When the BMW PGA Championship is on in May, the driving range is reserved for the tournament pros so teaching is shut down for the week. I’ve been lucky enough to have had players in the tournament for about the last 10 years, so that week is more about looking out for them.  

David Dixon is one of my most promising players at the moment. I started teaching him on the Challenge Tour seven or eight years ago. Within six months he was back on the European Tour and within nine months he won at St Omer in France. I haven’t actively pursued coaching established Tour players for the last couple of years, but I’m keen to get back into that now.

I can’t see myself travelling to all the events, though. A busy tournament practice ground on a Tuesday or Wednesday isn’t the ideal place to be working on your game. It is better to prepare properly back here, and then go and scrap it out. Don’t worry if it is perfect or not.

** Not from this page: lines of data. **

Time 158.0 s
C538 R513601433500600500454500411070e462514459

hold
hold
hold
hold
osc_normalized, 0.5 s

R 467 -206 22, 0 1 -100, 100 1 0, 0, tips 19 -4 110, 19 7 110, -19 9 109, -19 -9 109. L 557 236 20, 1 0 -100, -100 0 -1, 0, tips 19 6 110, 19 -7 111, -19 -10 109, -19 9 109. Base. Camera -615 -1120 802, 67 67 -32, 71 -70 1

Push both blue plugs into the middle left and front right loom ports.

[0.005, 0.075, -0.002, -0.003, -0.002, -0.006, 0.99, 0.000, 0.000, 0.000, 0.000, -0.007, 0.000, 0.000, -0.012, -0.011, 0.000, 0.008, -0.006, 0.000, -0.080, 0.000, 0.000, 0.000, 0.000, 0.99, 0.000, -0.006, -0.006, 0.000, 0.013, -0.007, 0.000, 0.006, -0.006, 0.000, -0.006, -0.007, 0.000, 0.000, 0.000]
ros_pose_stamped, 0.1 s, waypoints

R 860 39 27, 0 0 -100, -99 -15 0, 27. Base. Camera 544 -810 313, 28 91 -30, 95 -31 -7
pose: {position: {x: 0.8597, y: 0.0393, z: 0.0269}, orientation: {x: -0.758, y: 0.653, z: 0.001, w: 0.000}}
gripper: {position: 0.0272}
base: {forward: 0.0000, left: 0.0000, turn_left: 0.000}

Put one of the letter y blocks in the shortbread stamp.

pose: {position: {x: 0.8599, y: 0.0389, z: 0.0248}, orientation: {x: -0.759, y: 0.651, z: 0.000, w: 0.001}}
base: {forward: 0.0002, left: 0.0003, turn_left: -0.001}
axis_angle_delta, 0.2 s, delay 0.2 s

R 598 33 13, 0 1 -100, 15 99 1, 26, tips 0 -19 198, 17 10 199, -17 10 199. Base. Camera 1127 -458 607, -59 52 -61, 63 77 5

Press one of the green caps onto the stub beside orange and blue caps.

Wentworth is a great place to work, with all its history. With the European Tour based here, too, it’s like being at the epicentre of golf. But the best part is the members. The vast majority of them are very successful but they are such great people and so interesting. Spending a few hours with them is more of a pleasure than job.

Wentworth is visually at its best in the autumn, with an amazing array of trees and colours. The World Matchplay used to be a special time, with blue skies, frosty ground, and the pros teeing off at 0730am. That was superb.

My final piece of advice for golfers? Don’t guess. People try to improve by throwing darts in the dark. Get some proper factual advice for a decent diagnosis. You will save yourself a whole world of pain.